- Coordinates: 69°38′29″N 168°10′18″E﻿ / ﻿69.64139°N 168.17167°E
- Basin countries: Russia
- Average depth: 6 m (20 ft)

= Maly Chaunsky Strait =

The Maly Chaunsky Strait (Малый Чаунский пролив) is a shallow strait connecting the Chaunskaya Bay and the East Siberian Sea. It separates Ayon Island from the mainland (Kyttyk Peninsula). It belongs to the jurisdiction of the Chaunsky District of the Chukotka Autonomous Okrug of Russia.

==Geography==
The relatively large island of Mosey is located in the eastern part of the strait. The shores of the strait are low (in the southwestern part they are steep in places), with extensive silty drylands and sandy spits. The coastal part of the Ayon Peninsula abounds in many thermokarst brackish-water lakes and halophytic marches in the interlakes.

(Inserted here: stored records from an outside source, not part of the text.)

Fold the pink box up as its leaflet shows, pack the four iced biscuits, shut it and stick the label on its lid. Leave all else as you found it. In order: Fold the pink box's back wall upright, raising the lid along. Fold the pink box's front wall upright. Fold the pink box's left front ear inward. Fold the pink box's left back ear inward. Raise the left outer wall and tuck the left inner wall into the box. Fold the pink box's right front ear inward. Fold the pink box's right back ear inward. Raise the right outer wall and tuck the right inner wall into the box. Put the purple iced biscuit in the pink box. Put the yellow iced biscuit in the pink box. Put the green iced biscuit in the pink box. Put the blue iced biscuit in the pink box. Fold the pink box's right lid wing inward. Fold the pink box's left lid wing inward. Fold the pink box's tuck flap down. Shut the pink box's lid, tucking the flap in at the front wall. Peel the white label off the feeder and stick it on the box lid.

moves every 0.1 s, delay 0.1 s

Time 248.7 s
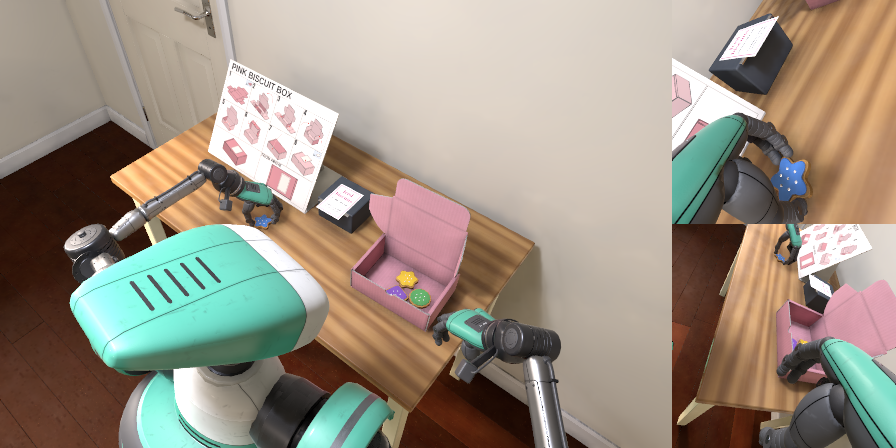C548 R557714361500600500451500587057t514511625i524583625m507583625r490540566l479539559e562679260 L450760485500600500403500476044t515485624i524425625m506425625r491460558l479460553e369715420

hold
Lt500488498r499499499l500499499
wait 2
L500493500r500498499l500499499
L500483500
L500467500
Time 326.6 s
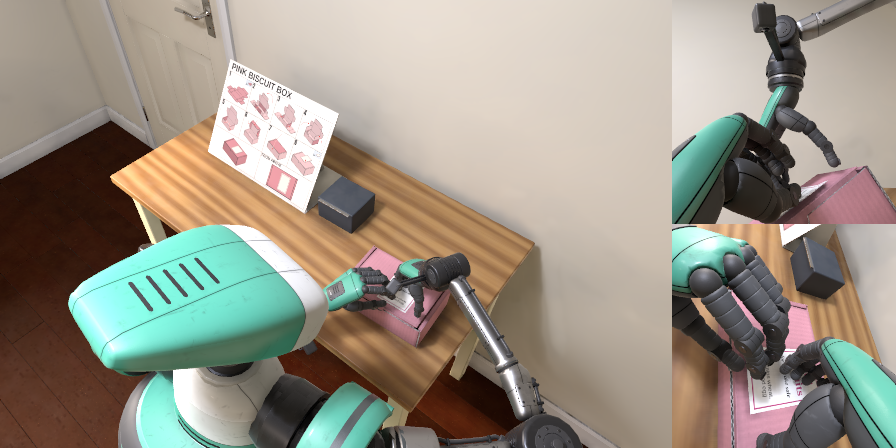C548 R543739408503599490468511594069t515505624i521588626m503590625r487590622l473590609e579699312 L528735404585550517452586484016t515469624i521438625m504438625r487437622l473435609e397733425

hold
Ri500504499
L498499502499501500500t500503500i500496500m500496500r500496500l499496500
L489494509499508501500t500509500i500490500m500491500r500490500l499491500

A huge number of bones of Middle Pleistocene animals were found in the steep banks of the strait.

==Historical background==
The first Russian navigator to cross the strait was Nikita Shalaurov in 1761 on the way back of his expedition in search of a strait to the Pacific Ocean.

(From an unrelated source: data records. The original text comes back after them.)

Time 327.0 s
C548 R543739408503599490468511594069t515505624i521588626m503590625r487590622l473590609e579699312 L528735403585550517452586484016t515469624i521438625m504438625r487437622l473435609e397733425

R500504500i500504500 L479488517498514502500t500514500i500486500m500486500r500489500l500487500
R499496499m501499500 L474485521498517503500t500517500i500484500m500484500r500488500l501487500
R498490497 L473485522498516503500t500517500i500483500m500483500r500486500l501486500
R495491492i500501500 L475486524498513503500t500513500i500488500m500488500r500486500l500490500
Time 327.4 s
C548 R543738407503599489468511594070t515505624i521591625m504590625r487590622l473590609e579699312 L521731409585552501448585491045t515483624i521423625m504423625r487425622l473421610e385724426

There is evidence that with distant southerly winds, when the strait became very shallow, the Chukchi crossed it on foot from the mainland to the Aion Island.

==Hydronym==
Until the 19th century, the Maly Chaunsky Strait had the Russian name Travyanaya duct, which is associated with the erroneous assumption that later turned out to be that the bottom of the strait was overgrown with grass. The outdated Chukchi name is Ayoka-Pelintkir, the modern one is Ayopelgykytryn (“Aion's neck at the spit”).

==Flora and fauna==
Brown algae grow in the northern part of the strait. The water area of the strait is inhabited by pink salmon and chum salmon, anadromous loach, and capelin.

The Maly Chaunsky Strait is the site of the Siberian eider.

==Minerals==
There are cassiterite deposits at the bottom of the Maly Chaunsky Strait. In Soviet times, a project was proposed to block the strait with a dam followed by drainage in order to organize the extraction of tin.